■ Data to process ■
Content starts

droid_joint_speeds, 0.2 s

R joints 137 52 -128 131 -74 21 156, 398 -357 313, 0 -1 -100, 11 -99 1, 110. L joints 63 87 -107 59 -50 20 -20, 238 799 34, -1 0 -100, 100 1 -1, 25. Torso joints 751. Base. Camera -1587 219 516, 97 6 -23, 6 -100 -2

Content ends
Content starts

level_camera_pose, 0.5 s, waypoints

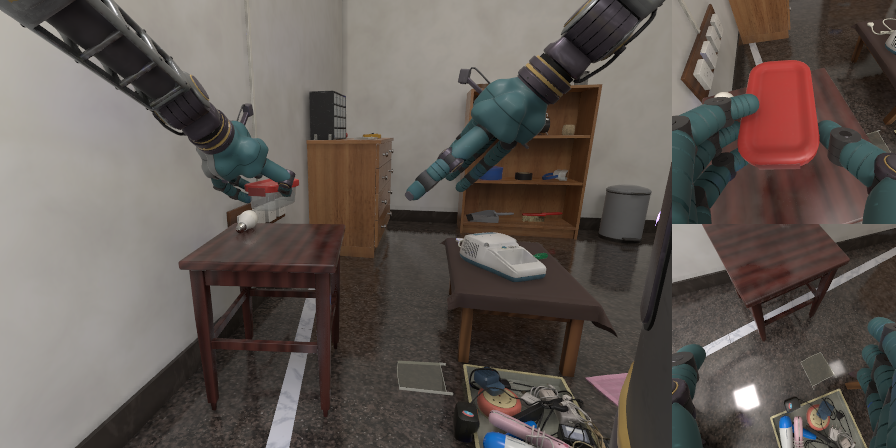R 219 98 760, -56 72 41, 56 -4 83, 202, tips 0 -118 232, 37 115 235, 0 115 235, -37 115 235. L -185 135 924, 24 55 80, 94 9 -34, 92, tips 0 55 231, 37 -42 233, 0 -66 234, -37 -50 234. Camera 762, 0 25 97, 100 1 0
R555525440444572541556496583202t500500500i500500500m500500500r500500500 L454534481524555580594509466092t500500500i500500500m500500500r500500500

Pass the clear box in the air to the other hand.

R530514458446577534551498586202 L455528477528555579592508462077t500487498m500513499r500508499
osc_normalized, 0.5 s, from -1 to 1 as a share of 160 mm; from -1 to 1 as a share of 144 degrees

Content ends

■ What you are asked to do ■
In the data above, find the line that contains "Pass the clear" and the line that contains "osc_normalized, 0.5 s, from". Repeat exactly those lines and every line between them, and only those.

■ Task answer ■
Pass the clear box in the air to the other hand.

R530514458446577534551498586202 L455528477528555579592508462077t500487498m500513499r500508499
osc_normalized, 0.5 s, from -1 to 1 as a share of 160 mm; from -1 to 1 as a share of 144 degrees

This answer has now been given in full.